Había matado al último dragón. Estaba feliz, contento, satisfecho. Los sheks lo aceptarían de nuevo entre ellos, regresaría junto a su padre, había, de nuevo, un lugar en el mundo para él.

Pero había perdido a Victoria. Habría soportado perderla de cualquier otra manera; que ella desapareciera para siempre con Jack, por ejemplo, o incluso su muerte, no habrían sido tan horribles como lo que le había pasado ahora a la muchacha.

Victoria estaba viva, pero por dentro estaba muerta. No sobreviviría a la pérdida de Jack. Christian sabía que ni siquiera él podría llenar aquel vacío, y mucho menos después de haber sido el causante de su dolor.

La chica se levantó entonces, y Christian la miró, sorprendido. Dio un paso hacia ella, pero no avanzó más. No se atrevió.

A trompicones, como si no fuera más que una marioneta movida por hilos invisibles, Victoria avanzó hasta el lugar donde había quedado, abandonada, Domivat, la espada de fuego. La cogió.

No se quemó.

Porque la espada se había apagado, estaba muerta, igual que su propietario. Victoria se quedó contemplándola, con la mirada perdida, sin verla realmente.

Seguía sin hacerse a la idea. Simplemente, no podía. Entonces, la muchacha alzó de nuevo la cabeza para mirar a Christian. El joven vio el inmenso vacío de sus ojos, el dolor, el desconcierto. «No comprendo», parecía decir su mirada.

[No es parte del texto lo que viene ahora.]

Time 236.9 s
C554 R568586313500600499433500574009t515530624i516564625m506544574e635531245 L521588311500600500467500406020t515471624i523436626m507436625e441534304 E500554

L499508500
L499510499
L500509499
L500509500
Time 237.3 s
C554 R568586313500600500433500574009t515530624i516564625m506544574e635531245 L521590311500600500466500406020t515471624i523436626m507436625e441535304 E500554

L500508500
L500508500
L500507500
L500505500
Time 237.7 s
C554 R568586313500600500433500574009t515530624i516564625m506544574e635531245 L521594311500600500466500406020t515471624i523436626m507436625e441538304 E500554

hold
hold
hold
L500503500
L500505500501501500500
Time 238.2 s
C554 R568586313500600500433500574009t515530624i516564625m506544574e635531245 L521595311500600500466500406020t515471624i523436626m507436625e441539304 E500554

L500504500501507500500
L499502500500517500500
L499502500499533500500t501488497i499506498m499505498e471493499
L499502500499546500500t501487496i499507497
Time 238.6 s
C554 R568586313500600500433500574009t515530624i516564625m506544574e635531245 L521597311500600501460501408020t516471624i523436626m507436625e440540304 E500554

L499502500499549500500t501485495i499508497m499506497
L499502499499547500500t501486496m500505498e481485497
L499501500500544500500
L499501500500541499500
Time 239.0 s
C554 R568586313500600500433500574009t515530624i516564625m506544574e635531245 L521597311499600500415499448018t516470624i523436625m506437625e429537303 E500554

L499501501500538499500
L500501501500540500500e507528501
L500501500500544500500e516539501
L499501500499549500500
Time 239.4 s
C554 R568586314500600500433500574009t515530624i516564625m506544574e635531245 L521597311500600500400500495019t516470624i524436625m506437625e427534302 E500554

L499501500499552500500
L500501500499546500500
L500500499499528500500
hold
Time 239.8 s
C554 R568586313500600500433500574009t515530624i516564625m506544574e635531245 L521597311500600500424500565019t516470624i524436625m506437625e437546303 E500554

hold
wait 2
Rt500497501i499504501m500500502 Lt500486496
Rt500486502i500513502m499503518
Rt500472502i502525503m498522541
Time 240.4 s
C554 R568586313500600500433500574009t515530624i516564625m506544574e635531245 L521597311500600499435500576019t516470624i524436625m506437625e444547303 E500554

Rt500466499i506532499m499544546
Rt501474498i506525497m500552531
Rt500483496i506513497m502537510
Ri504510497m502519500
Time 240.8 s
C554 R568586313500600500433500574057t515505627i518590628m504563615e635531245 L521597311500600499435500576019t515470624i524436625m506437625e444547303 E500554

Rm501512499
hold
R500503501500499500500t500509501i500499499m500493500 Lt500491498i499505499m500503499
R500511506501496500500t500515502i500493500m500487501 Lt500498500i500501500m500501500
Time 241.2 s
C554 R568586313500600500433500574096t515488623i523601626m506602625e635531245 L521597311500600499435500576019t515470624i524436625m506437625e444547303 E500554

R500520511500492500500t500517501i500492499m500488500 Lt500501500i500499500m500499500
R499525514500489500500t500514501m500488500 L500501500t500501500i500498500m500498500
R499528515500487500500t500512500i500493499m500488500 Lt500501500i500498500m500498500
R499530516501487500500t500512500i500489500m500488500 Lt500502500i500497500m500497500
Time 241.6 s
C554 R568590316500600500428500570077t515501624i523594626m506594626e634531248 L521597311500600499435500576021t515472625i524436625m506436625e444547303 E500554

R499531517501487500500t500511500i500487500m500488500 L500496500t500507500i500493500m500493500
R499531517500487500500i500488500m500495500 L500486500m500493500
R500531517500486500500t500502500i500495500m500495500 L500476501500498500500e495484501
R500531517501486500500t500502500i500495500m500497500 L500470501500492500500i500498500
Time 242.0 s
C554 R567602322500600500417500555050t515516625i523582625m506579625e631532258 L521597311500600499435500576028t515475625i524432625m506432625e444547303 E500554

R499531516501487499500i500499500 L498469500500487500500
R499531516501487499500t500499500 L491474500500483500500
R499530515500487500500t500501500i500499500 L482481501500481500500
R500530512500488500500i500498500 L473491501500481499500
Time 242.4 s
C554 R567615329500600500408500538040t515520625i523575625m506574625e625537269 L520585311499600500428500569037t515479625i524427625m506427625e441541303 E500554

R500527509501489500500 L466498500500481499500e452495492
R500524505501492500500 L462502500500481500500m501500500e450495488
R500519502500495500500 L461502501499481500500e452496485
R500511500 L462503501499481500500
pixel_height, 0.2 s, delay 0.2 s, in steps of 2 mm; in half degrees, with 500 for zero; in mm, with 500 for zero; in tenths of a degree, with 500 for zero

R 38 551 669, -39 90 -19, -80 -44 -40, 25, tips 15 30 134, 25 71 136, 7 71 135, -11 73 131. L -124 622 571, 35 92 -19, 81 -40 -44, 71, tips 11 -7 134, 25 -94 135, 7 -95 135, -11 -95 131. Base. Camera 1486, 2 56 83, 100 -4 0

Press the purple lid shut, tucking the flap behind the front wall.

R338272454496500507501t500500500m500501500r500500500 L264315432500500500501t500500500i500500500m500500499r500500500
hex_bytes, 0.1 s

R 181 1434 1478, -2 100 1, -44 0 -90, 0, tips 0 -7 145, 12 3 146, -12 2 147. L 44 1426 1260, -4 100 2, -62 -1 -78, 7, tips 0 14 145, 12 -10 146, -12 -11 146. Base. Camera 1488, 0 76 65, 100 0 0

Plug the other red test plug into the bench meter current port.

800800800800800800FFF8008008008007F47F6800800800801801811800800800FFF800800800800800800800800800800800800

—Criatura —susurró él—. Lo siento. Te juro que lo siento... muchísimo. No quería hacerte daño, créeme. Nunca quise hacerte daño.

Victoria no lo oyó. Estaba demasiado lejos.

Christian dio media vuelta y se alejó, caminando con el paso sereno que le caracterizaba, con Haiass brillando en su mano derecha, en dirección a la Torre de Drackwen. Victoria lo vio marchar, sin comprender todavía lo que estaba sucediendo.

Y entonces perdió el sentido.

Y cayó al suelo, con suavidad, como una hoja de árbol, las manos todavía aferrando la empuñadura de Domivat.

Shail no pudo más y echó a correr hacia ella. Hasta aquel momento no se había atrevido a interrumpir aquel momento tan importante, el intercambio de miradas entre Victoria y Christian, el asesino de Jack. Algo había estremecido el ambiente cuando aquellos dos jóvenes, seres extraordinarios, criaturas sobrehumanas, se habían mirado a los ojos.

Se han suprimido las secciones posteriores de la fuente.